2016年03月21日 00時00分00秒 | #小説

 いい湯加減だ…とばかりに、村中は浴槽で目を閉じた。こうなれば、自(おの)ずと出てくるのが鼻唄(はなうた)である。
「♪ハァ~~お湯の山にぃもぉ コリャ 花が咲くよぉチョイナチョイナァ~♪ と…」
 言わずと知れた草津節の一節である。まあ、村中としてはどんな唄でもよかったのだが、なんとなく出た一節(ひとふし)だった。
 浴室を出ると、今朝、収穫したトマトが冷蔵庫で十分に冷えて村中を待ち構えていた。村中は、軽い塩でこれを風呂上りに食べるのを楽しみにしていた。そこへ冷えたピールをグイッ! とやれば、これはもう、極楽の蓮(ハス)の上の観音さまになったような心地だった。
「おい、トマトは?」
「出てるわよ…」
 妻の美麗(ミレ)は料理が上手(うま)く、菜園で採れたほとんどの食材は調理したが、トマトだけはサラダ以外、手をつけなかった。村中が専門に食すからである。

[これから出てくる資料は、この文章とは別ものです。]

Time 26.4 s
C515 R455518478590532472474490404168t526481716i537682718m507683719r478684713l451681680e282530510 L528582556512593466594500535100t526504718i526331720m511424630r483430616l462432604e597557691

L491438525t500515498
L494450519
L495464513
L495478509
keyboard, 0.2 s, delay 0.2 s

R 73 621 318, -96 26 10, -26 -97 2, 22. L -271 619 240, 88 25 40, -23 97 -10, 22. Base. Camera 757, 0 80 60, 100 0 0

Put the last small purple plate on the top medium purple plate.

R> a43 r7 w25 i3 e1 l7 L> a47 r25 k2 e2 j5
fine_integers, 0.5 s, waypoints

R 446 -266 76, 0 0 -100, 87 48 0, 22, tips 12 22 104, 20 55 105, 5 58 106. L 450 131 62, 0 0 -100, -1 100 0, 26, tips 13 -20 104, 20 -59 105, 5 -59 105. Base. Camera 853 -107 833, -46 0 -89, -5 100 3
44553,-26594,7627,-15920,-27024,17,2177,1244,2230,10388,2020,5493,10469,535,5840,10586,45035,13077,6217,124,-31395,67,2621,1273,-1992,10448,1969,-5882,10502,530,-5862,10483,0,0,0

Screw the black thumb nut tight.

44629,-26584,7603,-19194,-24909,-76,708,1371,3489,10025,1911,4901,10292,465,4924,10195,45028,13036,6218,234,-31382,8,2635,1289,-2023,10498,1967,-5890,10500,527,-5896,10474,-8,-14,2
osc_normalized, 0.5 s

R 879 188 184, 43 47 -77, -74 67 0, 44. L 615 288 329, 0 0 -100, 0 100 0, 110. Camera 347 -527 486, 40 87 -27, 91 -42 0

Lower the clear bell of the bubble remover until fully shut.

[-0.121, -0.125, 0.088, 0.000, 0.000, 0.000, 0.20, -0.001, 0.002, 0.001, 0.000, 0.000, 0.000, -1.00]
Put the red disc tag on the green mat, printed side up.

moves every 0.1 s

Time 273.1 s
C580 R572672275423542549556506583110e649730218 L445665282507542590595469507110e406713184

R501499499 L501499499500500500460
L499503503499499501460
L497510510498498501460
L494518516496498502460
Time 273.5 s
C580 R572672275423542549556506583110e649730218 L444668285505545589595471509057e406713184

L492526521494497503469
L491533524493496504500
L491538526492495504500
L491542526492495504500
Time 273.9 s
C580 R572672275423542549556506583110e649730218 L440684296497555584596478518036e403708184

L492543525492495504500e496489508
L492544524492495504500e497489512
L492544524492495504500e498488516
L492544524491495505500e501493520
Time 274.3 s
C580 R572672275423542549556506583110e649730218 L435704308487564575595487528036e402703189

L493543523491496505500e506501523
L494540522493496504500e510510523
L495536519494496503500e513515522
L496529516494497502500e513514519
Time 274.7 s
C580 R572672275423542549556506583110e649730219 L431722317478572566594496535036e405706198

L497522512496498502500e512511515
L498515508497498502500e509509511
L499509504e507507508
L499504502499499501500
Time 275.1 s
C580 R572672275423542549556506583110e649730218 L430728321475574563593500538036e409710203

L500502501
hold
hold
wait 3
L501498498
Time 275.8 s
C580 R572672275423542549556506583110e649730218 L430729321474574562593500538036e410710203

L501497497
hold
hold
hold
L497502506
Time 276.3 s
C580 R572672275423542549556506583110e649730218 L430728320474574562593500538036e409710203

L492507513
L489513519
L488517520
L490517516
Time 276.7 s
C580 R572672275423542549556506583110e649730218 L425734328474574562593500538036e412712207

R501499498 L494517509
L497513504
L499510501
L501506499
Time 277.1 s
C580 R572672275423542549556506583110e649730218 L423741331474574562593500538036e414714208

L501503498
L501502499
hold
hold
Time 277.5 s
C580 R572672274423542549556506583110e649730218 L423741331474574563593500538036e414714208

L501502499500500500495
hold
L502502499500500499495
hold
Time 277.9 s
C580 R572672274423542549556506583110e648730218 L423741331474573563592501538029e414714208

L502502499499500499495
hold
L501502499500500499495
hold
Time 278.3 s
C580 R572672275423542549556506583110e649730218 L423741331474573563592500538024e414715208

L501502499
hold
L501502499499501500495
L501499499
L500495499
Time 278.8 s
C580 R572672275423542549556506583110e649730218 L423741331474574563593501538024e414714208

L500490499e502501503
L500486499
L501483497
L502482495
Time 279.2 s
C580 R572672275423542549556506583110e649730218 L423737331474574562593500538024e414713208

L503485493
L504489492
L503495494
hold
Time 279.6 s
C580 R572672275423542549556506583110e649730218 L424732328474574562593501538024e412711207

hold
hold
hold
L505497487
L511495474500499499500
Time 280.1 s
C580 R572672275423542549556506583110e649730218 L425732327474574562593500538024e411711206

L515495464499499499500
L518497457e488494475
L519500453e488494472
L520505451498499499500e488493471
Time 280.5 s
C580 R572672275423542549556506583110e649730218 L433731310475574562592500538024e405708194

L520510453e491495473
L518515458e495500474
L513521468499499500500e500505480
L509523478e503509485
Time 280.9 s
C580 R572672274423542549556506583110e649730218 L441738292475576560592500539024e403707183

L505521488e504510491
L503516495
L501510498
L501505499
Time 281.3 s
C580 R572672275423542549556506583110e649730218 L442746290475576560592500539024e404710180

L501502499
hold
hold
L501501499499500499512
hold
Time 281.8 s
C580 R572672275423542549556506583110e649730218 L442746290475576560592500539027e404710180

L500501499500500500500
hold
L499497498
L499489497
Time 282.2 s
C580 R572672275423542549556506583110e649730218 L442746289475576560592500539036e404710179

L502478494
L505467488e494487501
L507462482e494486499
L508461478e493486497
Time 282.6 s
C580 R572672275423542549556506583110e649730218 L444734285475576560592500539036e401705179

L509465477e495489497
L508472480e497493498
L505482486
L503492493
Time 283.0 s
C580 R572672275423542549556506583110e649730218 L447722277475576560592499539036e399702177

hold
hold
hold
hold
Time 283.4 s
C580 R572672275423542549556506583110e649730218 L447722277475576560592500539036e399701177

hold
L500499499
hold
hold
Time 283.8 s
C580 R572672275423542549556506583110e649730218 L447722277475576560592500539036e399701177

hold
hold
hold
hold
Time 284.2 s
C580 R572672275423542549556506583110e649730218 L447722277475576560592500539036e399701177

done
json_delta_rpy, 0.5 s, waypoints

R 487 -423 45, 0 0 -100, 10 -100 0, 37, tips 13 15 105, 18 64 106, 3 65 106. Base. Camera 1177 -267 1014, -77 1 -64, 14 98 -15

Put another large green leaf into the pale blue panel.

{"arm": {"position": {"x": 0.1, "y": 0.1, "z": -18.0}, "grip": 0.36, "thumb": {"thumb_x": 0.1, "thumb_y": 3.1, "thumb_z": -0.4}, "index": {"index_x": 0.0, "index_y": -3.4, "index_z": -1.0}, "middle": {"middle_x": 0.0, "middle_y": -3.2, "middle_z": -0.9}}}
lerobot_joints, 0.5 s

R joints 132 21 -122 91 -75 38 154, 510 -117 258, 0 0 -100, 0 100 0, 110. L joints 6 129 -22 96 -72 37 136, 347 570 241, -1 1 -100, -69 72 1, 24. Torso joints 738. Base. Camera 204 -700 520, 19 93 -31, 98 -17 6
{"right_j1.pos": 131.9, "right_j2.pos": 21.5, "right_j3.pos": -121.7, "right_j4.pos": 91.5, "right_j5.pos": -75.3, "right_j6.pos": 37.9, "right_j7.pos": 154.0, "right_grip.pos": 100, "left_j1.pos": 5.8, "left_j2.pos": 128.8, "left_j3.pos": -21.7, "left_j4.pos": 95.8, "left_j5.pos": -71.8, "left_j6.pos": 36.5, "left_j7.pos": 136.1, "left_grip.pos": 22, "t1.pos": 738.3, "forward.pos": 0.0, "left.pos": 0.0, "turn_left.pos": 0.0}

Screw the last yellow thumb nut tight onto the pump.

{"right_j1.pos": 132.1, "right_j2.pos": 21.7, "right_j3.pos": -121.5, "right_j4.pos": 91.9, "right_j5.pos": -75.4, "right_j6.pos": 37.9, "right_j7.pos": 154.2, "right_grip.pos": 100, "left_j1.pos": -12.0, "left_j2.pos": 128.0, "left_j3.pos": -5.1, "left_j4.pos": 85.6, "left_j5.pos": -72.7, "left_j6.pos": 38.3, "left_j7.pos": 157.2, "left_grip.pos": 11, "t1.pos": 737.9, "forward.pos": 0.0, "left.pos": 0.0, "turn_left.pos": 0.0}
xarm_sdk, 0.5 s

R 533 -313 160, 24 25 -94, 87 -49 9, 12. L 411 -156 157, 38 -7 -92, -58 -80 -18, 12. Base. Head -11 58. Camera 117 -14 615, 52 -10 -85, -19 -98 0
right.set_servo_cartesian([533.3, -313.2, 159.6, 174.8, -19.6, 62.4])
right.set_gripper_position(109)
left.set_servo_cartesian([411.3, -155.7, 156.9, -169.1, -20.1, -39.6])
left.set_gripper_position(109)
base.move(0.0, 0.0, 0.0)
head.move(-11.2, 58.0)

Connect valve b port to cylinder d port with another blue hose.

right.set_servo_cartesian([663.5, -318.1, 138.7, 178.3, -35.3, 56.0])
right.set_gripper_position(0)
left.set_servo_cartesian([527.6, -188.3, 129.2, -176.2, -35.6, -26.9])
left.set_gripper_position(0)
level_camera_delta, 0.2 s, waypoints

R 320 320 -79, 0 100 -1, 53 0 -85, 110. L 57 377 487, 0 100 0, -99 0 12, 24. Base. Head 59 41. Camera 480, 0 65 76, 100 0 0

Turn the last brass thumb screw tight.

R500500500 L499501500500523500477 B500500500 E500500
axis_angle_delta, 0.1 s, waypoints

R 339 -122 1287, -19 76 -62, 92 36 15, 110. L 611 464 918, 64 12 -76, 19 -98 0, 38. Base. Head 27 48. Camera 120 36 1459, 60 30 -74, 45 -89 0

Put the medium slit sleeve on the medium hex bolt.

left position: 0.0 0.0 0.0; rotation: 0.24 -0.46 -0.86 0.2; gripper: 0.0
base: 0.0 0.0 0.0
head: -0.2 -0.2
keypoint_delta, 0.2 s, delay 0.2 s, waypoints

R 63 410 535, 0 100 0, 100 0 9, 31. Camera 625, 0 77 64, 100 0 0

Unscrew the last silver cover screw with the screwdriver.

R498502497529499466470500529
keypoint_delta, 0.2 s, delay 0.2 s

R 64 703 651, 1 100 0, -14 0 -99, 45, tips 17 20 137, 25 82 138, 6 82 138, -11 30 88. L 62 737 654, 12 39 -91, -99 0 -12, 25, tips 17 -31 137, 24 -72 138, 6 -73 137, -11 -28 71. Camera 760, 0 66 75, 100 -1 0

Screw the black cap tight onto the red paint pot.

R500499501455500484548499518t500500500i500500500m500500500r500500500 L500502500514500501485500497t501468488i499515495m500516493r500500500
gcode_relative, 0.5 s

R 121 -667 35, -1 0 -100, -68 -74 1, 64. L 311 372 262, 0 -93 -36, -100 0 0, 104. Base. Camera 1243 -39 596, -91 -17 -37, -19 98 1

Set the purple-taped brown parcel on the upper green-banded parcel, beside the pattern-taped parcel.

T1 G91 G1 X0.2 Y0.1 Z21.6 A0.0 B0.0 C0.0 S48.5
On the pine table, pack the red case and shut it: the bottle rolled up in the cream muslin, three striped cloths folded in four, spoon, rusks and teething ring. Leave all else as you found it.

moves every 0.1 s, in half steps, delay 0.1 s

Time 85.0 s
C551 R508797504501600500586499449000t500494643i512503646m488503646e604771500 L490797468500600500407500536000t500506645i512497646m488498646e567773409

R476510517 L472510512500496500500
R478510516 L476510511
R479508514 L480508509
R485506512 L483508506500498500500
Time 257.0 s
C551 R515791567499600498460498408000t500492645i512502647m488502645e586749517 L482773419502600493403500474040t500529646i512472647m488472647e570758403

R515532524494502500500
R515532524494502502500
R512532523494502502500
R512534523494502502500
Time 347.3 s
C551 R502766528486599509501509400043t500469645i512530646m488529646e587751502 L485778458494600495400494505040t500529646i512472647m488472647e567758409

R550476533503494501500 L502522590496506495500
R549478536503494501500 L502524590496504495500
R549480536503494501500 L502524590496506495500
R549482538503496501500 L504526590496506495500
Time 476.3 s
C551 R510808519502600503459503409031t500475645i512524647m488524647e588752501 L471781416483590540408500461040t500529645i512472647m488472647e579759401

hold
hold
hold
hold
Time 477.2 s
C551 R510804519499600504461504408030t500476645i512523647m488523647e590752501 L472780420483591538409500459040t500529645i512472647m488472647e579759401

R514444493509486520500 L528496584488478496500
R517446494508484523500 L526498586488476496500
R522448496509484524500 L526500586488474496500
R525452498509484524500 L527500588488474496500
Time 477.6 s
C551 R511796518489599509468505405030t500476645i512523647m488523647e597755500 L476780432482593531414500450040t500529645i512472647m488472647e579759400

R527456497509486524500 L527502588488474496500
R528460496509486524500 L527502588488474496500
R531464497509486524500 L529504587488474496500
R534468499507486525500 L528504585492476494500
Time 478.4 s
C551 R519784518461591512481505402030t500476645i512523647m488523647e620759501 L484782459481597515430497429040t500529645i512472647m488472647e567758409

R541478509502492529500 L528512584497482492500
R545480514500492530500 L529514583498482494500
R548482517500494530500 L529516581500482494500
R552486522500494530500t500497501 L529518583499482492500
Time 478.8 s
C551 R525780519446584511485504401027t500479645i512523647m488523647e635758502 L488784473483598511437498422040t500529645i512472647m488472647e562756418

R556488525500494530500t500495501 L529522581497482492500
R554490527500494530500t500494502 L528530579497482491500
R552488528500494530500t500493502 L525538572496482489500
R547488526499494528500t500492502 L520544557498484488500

 村中がキッチンテーブルへ座ると、美麗が言ったように、食塩の小皿とトマトのスライスが皿に盛られて出ていた。その横には、どうぞ! とばかりの冷えた生ピールがジョッキで泡(あわ)を昇らせていた。いつものとおりだ…と村中は、さも当り前のようにグビッ! とジョッキのビールを喉(のど)に流し込むと塩を少し摘んでトマトへパラパラ…っとかけ、フォークでガブリ! とひと口いった。えも言われぬ満足感がヒタヒタと村中を包み込んだ。そのときだった。
『♪ハァ~♪』
 どこからともなく、聞いたことがない唄声が村中の耳に届(とど)いた。
「おい! 今、なにか言ったか」
「いいえ、どうかした?」
 料理を作る美麗が振り向いた。
「いや、なんでもない。ははは…そんな馬鹿な話はないよな、ないない!」
 村中は、そう言いながら、グビッ! と一杯やると、トマトにガブリ! と食らいついた。そのとき、また村中の耳に唄声が聞こえた。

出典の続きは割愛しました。